Check If a Word Occurs As a Prefix of Any Word in a Sentence

What is this problem about?

The "Check If a Word Occurs As a Prefix of Any Word in a Sentence interview question" involves searching for a specific string pattern within a larger text. You are given a sentence (a string of words separated by single spaces) and a searchWord. You need to find the 1-indexed position of the first word in the sentence that starts with searchWord. If no such word exists, return -1.

Why is this asked in interviews?

Companies like Microsoft and Bloomberg use the "Check If a Word Occurs As a Prefix coding problem" to assess basic string parsing and searching skills. It tests whether you can split a sentence into components, handle 1-based indexing, and use language-specific string methods (like startsWith or find) correctly. It’s a core "String interview pattern" task.

Algorithmic pattern used

This problem follows the String Tokenization and Prefix Matching pattern.

  1. Splitting: Split the sentence into an array of individual words based on the space character.
  2. Iteration: Iterate through the resulting array of words using a loop.
  3. Matching: For each word, check if its length is greater than or equal to the length of searchWord and if the beginning of the word matches searchWord.
  4. Indexing: Return the current index plus 1 (to satisfy the 1-indexed requirement) as soon as a match is found.

Example explanation

Sentence: "i love eating burger", searchWord: "burg"

  1. Words: ["i", "love", "eating", "burger"]
  2. index 0 ("i"): No.
  3. index 1 ("love"): No.
  4. index 2 ("eating"): No.
  5. index 3 ("burger"): Yes, "burger" starts with "burg". Result: 4.

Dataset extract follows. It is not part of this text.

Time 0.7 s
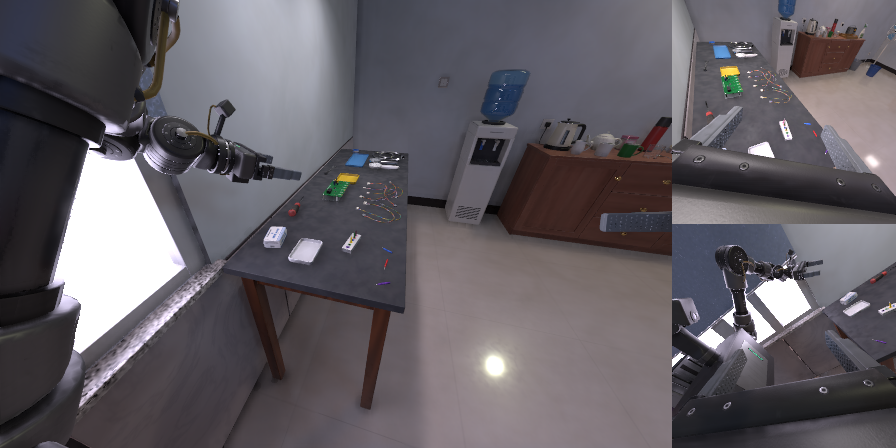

Common mistakes candidates make

  • 0-indexing vs 1-indexing: Returning the 0-based array index instead of adding 1.
  • Subsequence vs Prefix: Accidentally checking if the searchWord is anywhere inside the word (like "er" in "burger") instead of specifically at the start.
  • Handling Spaces: Not correctly splitting the sentence if there are multiple spaces (though constraints usually say "single space").

Interview preparation tip

Familiarize yourself with the string manipulation library of your preferred language. Using built-in methods like split() and startsWith() makes your code cleaner and more readable during the interview.